Cryptocurrencies are considered lawless means through which criminals are facilitated who disguise the original money source and perform malevolent activities. The reason is the anonymity due to which criminals find it an easy target to transfer money across the world. Digital identity in the cryptocurrency world stores information digitally that is collected from cryptocurrency transactions. This information is used to monitor the legitimacy of miners and customers.

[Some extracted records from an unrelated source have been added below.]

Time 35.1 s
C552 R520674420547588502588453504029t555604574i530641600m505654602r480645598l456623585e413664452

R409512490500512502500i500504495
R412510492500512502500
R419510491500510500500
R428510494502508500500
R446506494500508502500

Just the way banks perform due diligence operations by ensuring Know Your Customer regulations, in the cryptocurrency world, it corresponds to Know Your Transaction (KYT). The term KYT is coined as a result of cryptocurrency challenges that introduced anonymity and made backtracking difficult that ultimately gave opportunities to bad actors to conduct financial crimes. KYT helps conventional banks comply with the regulatory obligations along with the adoption of digital technology.
By identifying and verifying the transaction, virtual currency platforms will be able to maintain a clean customer base. Moreover, a rule-based approach helps spot suspicious activities of the customers in the financial system. At the core, financial transactions need clarity about the payment processes and third-parties involved in it. While making transactions among two companies, huge data is needed such as tax details, lading bills, documents, proof of residency and identity. In some cases, even, more granular details are needed such as the name of identity who reviewed the documents.
KYT solutions ensure trust between banks and their affiliates. Moreover, the KYT process provides enhanced security and reduces the cost of operations. To comply with regulatory authorities banks and financial institutions need to ensure transparency and security in the financial systems to avoid the entrance of bad actors who can disturb the legitimate financial flow.
Know Your Transaction – KYC of Blockchain
Blockchain, near regulatory authorities, is a complex concept that does not fully address the concerns of transparency and security. Looking at it with the perspective of banks and financial institutions, KYC is not enough for virtual currency service providers. The complex associations of digital identities and their data should be transparent enough to evaluate an identity against honest identity attributes. This helps ensure a clean customer base and reduce the incidences of financial crimes such as money laundering and terrorist financing.
KYT is effective in identifying the suspicious entities flowing in the financial system. The minors who mine coins in the blockchain are not fully aware of the persona and transactions associated with it. These hidden identities, as blockchain gives the concept of anonymity kills the objective of transparency. This is the reason that fraudulent entities become successful in performing sanctions across the world anywhere they want. This ultimately affects economic growth.
Local and global regulatory authorities are vigilant with respect to actions that virtual currency platforms and banks should consider regarding transaction verification of customers. Virtual currency services need to give a clear description of their working and operations to make it clear that no fraudulent entity is facilitated through their platform. KYT is the ultimate solution. KYT services are able to detect dishonest nodes that are making false transactions.
By employing technological advancements and innovative financial technologies, virtual currency providers can monitor suspicious entities. Using Artificial intelligence, machine learning, and other similar technologies, the behavior of individuals in the financial system can be detected and monitored. The transition that seems even close to suspicious is marked and discarded. In this way, the bad actors who misuse the anonymous feature of blockchain cannot proceed to a transaction if it does not contain any proof of transaction that it is an honest one.
Machine learning algorithms are trained with a huge amount of data set that are able to differentiate between honest and dishonest nodes. They filter out the bad actors from good ones and make them suspicious. This is done so if some entity tries to choose a transaction path that is unusual or make frequent transactions having a short amount or even try to make a one god transaction that crosses the minimum threshold. The attempt is considered violent.